An example, to describe why this is needed

For example, let's imagine we have a brand new subnet. On this subnet is a standard (physical or virtual) “computer”. (This computer is only connected to the new subnet.) This computer is going to want to be able to communicate with a pre-existing network, which will be called the “main network”. To do so, this computer will be trying to communicate with a gateway device. (It is very possible that this “gateway device” is the “default gateway” for the computer that is only connected to the new subnet.) This gateway device will have multiple NICs and is expected to serve as a traffic forwarding device.

The traffic forwarding device's IP address is used as the “default gateway” for the standard computer. So, the computer communicates to this traffic forwarding device, and that device sends the traffic to the main network.

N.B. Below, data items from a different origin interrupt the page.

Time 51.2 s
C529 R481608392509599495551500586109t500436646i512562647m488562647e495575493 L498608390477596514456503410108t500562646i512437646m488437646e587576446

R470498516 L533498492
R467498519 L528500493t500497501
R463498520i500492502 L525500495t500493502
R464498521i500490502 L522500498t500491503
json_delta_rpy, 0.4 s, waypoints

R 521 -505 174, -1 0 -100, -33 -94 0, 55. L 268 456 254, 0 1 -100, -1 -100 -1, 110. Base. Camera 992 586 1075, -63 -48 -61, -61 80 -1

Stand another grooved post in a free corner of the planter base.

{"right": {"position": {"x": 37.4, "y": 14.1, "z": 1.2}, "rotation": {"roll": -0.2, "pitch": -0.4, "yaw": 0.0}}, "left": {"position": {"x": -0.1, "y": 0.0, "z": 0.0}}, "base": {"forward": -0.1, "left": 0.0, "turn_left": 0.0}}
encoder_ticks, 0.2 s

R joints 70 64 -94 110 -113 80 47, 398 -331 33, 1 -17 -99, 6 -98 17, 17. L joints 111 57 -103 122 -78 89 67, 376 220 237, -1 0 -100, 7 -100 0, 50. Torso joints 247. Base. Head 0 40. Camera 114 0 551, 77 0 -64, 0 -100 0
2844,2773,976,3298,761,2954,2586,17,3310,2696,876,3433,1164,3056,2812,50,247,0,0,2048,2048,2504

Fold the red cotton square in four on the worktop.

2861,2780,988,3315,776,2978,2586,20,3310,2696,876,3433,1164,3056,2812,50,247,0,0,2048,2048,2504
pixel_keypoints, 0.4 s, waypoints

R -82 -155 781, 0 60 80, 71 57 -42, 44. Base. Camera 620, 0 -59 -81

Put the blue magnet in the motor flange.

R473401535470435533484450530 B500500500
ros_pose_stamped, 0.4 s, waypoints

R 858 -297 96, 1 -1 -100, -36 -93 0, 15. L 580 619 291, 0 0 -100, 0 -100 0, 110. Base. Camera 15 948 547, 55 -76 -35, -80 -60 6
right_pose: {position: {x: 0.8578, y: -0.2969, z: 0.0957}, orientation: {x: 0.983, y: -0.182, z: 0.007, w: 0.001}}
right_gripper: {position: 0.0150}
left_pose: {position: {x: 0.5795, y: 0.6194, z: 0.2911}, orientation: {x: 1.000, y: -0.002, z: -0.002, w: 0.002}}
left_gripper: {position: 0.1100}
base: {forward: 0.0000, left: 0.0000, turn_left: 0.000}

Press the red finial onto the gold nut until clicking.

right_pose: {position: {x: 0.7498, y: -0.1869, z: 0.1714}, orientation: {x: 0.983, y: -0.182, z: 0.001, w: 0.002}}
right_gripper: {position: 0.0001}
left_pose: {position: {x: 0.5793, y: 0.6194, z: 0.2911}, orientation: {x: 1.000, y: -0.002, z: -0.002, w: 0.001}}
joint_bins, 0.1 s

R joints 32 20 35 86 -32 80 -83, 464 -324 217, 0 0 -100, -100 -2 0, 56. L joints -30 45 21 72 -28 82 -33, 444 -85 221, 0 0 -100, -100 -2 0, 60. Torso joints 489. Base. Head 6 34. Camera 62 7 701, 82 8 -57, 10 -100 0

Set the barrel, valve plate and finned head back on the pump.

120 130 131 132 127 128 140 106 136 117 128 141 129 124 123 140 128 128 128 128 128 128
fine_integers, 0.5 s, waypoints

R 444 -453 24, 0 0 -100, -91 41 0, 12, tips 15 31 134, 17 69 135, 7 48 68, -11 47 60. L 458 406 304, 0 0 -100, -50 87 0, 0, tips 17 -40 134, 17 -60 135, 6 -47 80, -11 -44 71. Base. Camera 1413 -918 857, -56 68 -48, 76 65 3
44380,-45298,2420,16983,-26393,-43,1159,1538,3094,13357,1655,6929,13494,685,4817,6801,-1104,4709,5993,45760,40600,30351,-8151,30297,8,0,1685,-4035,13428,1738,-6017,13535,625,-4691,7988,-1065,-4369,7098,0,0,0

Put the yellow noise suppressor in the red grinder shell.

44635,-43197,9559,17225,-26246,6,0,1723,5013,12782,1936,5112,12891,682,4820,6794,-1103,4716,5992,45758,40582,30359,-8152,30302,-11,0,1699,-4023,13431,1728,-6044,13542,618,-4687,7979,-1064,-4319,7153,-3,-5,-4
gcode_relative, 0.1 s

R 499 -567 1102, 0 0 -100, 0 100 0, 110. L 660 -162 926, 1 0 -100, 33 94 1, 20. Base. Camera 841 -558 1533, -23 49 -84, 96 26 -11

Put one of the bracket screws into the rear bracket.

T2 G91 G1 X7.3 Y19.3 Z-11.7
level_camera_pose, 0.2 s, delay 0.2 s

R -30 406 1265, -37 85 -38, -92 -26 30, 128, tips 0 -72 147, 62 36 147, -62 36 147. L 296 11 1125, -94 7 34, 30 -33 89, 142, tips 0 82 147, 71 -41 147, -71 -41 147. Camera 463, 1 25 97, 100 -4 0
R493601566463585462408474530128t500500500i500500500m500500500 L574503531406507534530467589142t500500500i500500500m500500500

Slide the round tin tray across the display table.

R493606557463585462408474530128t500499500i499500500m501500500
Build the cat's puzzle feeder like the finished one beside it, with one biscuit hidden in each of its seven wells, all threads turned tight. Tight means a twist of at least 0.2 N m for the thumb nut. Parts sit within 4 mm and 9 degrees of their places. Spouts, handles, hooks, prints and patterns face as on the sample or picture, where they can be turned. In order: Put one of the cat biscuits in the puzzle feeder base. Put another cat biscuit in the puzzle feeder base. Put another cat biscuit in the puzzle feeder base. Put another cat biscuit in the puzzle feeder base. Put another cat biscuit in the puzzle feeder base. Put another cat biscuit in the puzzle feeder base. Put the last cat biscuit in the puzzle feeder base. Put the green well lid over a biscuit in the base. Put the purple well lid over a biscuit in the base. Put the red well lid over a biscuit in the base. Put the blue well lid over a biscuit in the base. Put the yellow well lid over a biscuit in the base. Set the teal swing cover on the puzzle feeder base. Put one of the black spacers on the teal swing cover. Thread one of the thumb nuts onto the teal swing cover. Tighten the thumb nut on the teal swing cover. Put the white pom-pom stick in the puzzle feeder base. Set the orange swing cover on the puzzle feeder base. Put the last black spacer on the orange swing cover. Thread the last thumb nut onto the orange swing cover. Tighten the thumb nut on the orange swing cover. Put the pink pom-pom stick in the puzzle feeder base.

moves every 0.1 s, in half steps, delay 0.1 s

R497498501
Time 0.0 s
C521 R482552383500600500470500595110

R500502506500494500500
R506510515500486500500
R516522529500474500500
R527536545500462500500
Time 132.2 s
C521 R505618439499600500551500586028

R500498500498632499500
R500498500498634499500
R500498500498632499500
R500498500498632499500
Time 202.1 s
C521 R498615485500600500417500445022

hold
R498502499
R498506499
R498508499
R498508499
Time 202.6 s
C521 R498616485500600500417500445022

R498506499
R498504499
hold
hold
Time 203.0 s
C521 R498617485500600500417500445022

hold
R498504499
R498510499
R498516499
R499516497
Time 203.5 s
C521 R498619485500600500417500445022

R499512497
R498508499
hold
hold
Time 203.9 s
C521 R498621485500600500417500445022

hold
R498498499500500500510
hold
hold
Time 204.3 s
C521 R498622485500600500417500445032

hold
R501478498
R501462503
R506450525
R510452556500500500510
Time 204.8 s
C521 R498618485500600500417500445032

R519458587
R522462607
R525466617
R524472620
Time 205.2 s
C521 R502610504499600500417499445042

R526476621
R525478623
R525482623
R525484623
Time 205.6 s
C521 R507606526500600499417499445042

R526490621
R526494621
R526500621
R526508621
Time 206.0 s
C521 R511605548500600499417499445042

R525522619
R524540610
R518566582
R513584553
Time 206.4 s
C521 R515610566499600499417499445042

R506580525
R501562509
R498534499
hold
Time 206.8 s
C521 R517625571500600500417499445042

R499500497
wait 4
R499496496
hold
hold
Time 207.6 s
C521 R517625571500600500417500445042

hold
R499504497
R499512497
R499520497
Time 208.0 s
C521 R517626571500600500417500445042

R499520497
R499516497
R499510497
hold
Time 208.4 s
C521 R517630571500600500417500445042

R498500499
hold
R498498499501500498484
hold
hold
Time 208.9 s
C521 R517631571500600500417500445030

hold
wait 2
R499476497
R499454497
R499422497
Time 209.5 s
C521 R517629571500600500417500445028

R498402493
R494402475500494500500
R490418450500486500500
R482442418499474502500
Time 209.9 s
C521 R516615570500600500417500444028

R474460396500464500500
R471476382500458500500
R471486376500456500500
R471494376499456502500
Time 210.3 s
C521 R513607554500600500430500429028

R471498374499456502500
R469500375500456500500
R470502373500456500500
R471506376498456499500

Now, what if this traffic is really meant for a remote system on the Internet? The traffic will go to the “default gateway” of the main network. (Since settings for a “default gateway” are subnet-wide, the “default gateway” on the main network can be a completely different device than the traffic forwarding device that was the “default gateway” for the new subnet.) So, the default gateway receives traffic from an unexpected subnet. That does not necessarily need to be a problem: the main network's default gateway may receive and/or forward the traffic. However, if the main network's default gateway doesn't know about the new subnet, it won't know to send traffic back to the initial “traffic forwarding device”. The result is that replies may not be seen. (Since TCP requires dual-direction communication to establish a connection, no TCP traffic will work in such a scenario.)

The necessarily solution is that the main network's “default gateway” needs to know what to do with the traffic that is meant for the new subnet.